If that is true, if that is the situation I find myself in, then I have failed to understand the situation completely. And again I would have to thank this habit of writing for helping me understand this situation from a different and new perspective. I also have to thank my Aunt, who tried to convey this thought process to me. Actually that’s probably who I have to thank more than anyone or anything else. My mistake. Though she did say that she could be wrong. I hope she is correct; at least I can chart a course of action from here.
So if my interpretation of the situation is correct, I need to work with my dad towards a path whereby he can agree with, accept, or at least tolerate my decision in public while saving face; where it looks like he has made the decision to do so. Well that’s a hell of an ask. It needs to be a way where I demonstrate very strongly that I care about his feelings, and respect his opinion; where I am essentially begging for his forgiveness and his acceptance. I have to make myself smaller so that he can be bigger in this situation. I need to give him the opportunity to make the generous, benevolent, decision that this is okay. He needs to know that I’ve been scared to talk to him about it, that I’ve never disagreed with him before so had no idea how to handle it, but that I respect his decision, I am simply trying to operate within that framework. He needs to know that I love and respect him. But this situation is not about love. It is about respect.

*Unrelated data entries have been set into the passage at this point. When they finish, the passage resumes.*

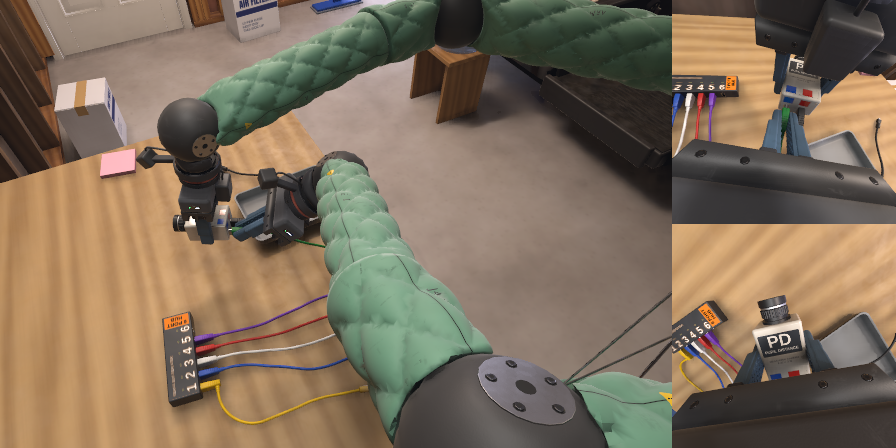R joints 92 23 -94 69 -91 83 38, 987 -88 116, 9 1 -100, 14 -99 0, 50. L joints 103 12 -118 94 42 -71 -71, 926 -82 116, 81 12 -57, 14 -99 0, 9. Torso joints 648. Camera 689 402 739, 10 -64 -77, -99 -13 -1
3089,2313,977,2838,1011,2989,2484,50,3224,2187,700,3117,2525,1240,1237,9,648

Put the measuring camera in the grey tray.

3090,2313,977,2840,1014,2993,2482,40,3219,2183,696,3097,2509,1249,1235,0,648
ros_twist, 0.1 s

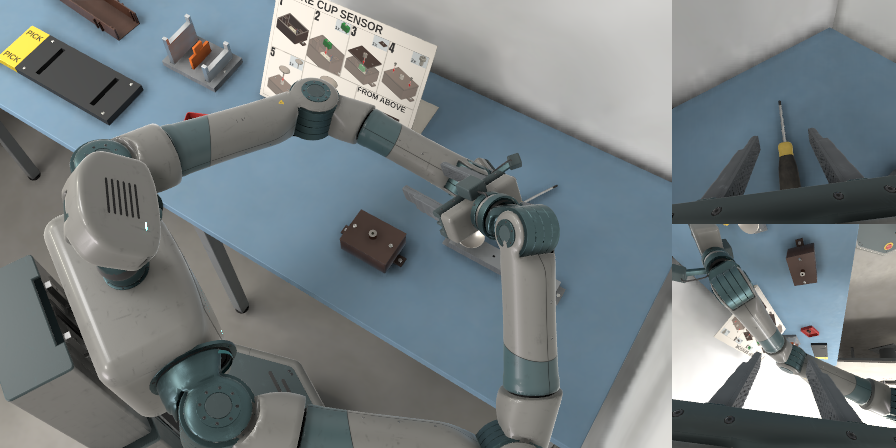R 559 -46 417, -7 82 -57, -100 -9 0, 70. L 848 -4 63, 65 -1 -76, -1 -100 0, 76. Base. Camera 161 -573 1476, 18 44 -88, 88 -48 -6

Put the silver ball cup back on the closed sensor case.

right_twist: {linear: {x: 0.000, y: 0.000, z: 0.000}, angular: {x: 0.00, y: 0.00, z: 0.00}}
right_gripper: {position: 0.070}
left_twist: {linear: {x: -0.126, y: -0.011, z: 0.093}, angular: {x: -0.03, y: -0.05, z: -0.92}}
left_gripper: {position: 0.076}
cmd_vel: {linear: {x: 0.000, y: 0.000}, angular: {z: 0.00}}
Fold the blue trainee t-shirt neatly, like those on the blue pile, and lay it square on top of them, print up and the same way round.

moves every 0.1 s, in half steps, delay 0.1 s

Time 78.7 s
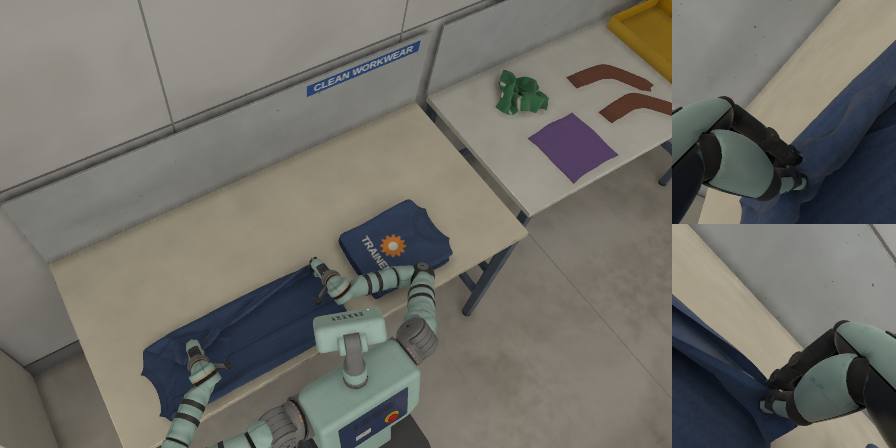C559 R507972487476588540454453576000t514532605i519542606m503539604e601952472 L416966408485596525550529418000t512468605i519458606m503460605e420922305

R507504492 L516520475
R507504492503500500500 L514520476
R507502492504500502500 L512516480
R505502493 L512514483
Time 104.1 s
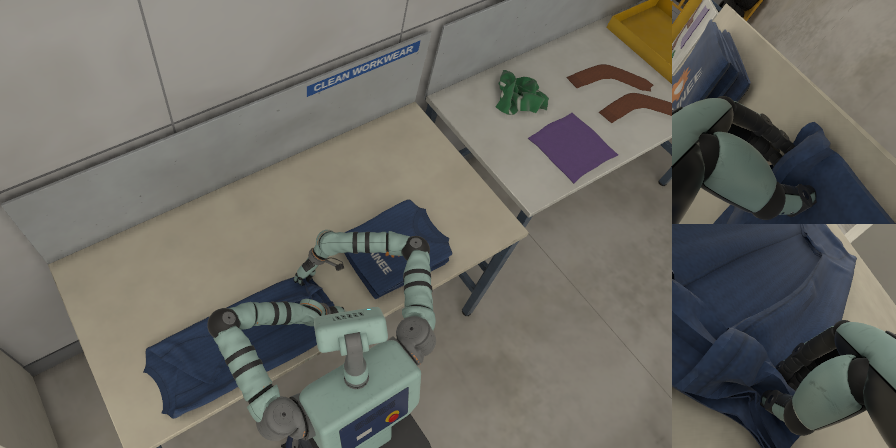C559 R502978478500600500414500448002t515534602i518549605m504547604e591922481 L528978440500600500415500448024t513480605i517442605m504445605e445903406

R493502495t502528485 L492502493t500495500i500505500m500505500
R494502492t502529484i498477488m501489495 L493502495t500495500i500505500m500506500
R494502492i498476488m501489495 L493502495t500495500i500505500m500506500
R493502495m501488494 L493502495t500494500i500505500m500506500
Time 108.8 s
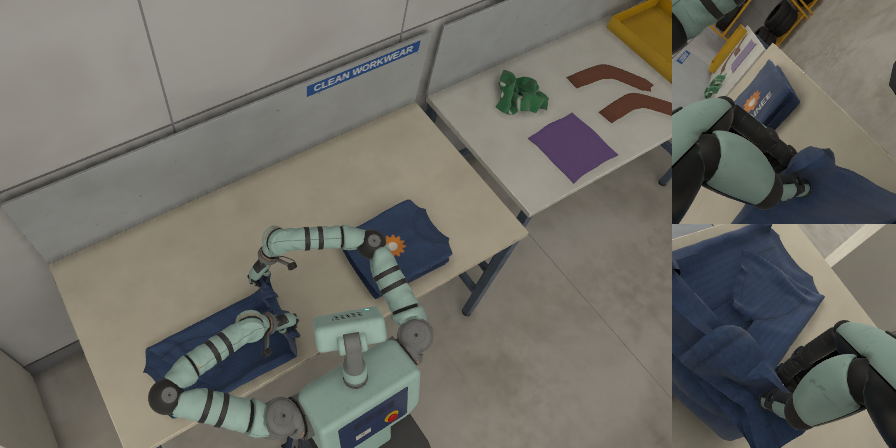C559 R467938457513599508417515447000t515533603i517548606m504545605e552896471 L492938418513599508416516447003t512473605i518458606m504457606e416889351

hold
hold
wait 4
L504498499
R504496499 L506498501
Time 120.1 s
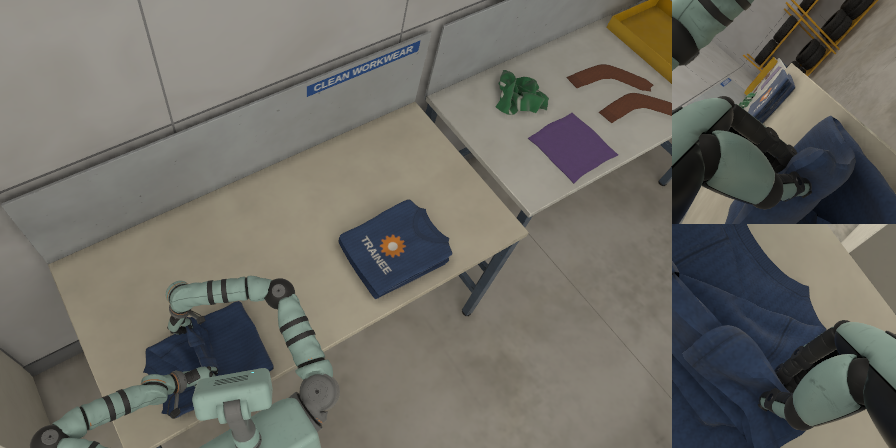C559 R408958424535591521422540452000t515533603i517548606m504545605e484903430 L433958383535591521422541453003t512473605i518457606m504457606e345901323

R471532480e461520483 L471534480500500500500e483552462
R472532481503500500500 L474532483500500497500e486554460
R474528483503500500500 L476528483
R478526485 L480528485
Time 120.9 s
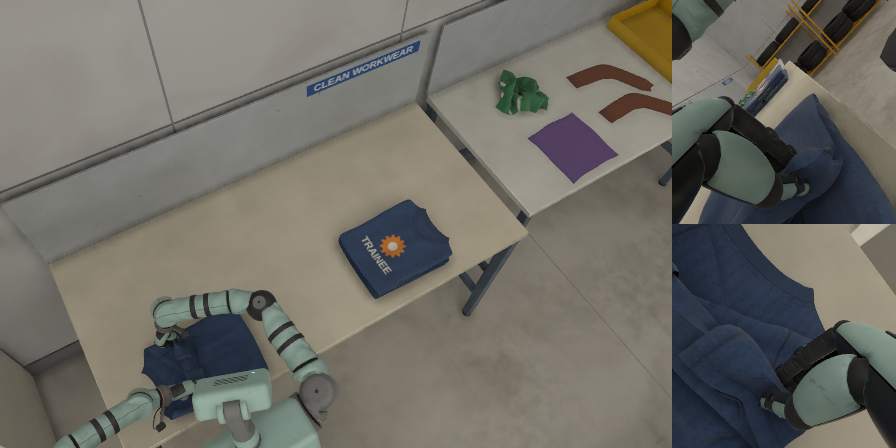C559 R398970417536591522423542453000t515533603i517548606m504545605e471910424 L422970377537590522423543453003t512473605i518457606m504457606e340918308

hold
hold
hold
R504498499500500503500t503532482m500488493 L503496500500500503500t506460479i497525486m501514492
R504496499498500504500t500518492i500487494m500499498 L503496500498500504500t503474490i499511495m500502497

How do I create a situation, or at least a conversation, in which I am the smaller man, asking for the forgiveness and permission of my father, in a way that makes him feel strong, as if he is in control of the situation, as if he has decided that this is tolerable and acceptable. And I need to involve other stakeholders too; we are small, and we beg for his forgiveness, and we have no resentment, but only love and respect and admiration. And I respect and honor him forever, as much as I can, while trying only to live the best life for myself that I can while underneath this dominion. And I say that with full authenticity and hope. Because that is the situation I hope to achieve. To present ourselves as small, as having done wrong, but begging forgiveness and for a path forward where we are allowed to live as we have chosen to live.
There was something I wanted to write about this morning. But now I forget. Probably something about a disconnect in identity; from who we are and who we feel like.
Or maybe something about drastic simplicity.
Actually I learned a really good lesson today: whenever I’m going to make an investment or trading decision, I must come here and write about it for 25 minutes first. Make sure I put some rigor to the thought process. There is no reason to ever rush it more than half an hour.
So at least I got that out of my shitty, poorly thought out, poorly executed, losing REP short today.
I already closed it, but I should write about the close and exit decision as well.
I’ll be a more rigorous thinker from here on out.